I had planned to write about something completely different, but it feels wrong to not write about the one thing I cannot get off my mind. You see, about the time I started to write this blog, I lost a baby.
I had a miscarriage.
I never saw it coming, but I guess no one ever does. It was the second ultrasound. I had already seen my baby once. I saw the little heartbeat flickering on the screen and felt the assurance that I was going to have a baby in September. My husband and I experienced the joy of knowing we had another child on the way. Our family was excited, and our twin girls were over the moon about becoming big sisters, but our joy quickly turned to sorrow when there was no heartbeat at that second ultrasound.
The little life I had carried inside of me was gone.
I believe that everything happens for a reason, but I’ll admit that I am having a hard time finding any reason in this. Maybe I haven’t found it because the loss is still too recent or maybe I’ll never find out what the reason was. I don’t know, but what I do know is that this experience has changed me and reaffirmed what is important in life.
I have always been a mom of schedules and rules – type A through and through. I put a lot of emphasis on doing things the “right way.” I was so afraid of messing up or raising children who didn’t know how to behave. I love my girls and love for them to have fun, but anything too unstructured or off-plan gave me so much anxiety. I tried to be laid-back and roll with the punches, but it was tough for me.
When this happened, all those things I stressed over stopped feeling important.
Pushing back nap time because it’s a beautiful day or being late because the girls want to stop and watch a worm crawl across the pavement is no big deal. I let the laundry pile up because my girls want me to play Play-doh with them, and the dishes wait now until they go to bed. I read all the books they ask for (even the super long ones). The hard days with them don’t seem as hard now. Temper tantrums and nap refusals don’t ruin my whole day. I see bad moments for what they are — just a few minutes out of a whole day.

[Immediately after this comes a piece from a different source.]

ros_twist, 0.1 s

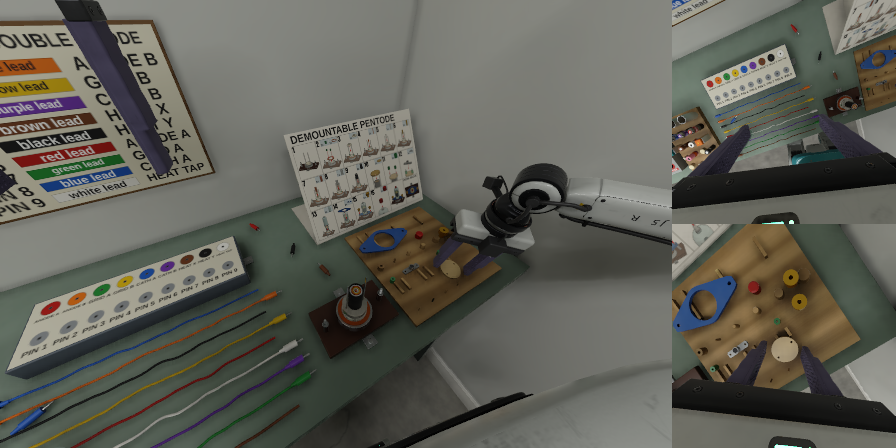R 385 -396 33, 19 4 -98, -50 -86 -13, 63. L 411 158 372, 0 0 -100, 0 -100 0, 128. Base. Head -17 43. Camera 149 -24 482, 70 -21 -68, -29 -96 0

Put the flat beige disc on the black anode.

I spend my time being more present than I have ever been and loving my girls as much as I can. The very fact that I have two little girls feels like even more of a blessing. Their very existence is even more of a miracle. It’s easy to put away my phone and things that used to distract me. I cherish all the giggles and snuggles. Being their mother is a privilege and time spent with them is precious.
I have a heart full of gratitude for my village. I now know just how many people I have in my corner and how many people love me. I have family and friends who have shown up and lifted me up when I wasn’t even sure what I needed. Women I barely know have reached out and shared their stories of loss with me and have made me feel less alone. I used to think that leaning on others was a sign of weakness, but now I know better. Moms need each other to get through the terrible and tough parts of life.
I am nowhere near being done processing this loss and the grief is still severe. So, I am not here to tell anyone how to get through something like this, because I am still not sure. I don’t know the right way to cope or if I will be able to look back on this one day without it hurting. It’s hard searching for answers I know I may never find.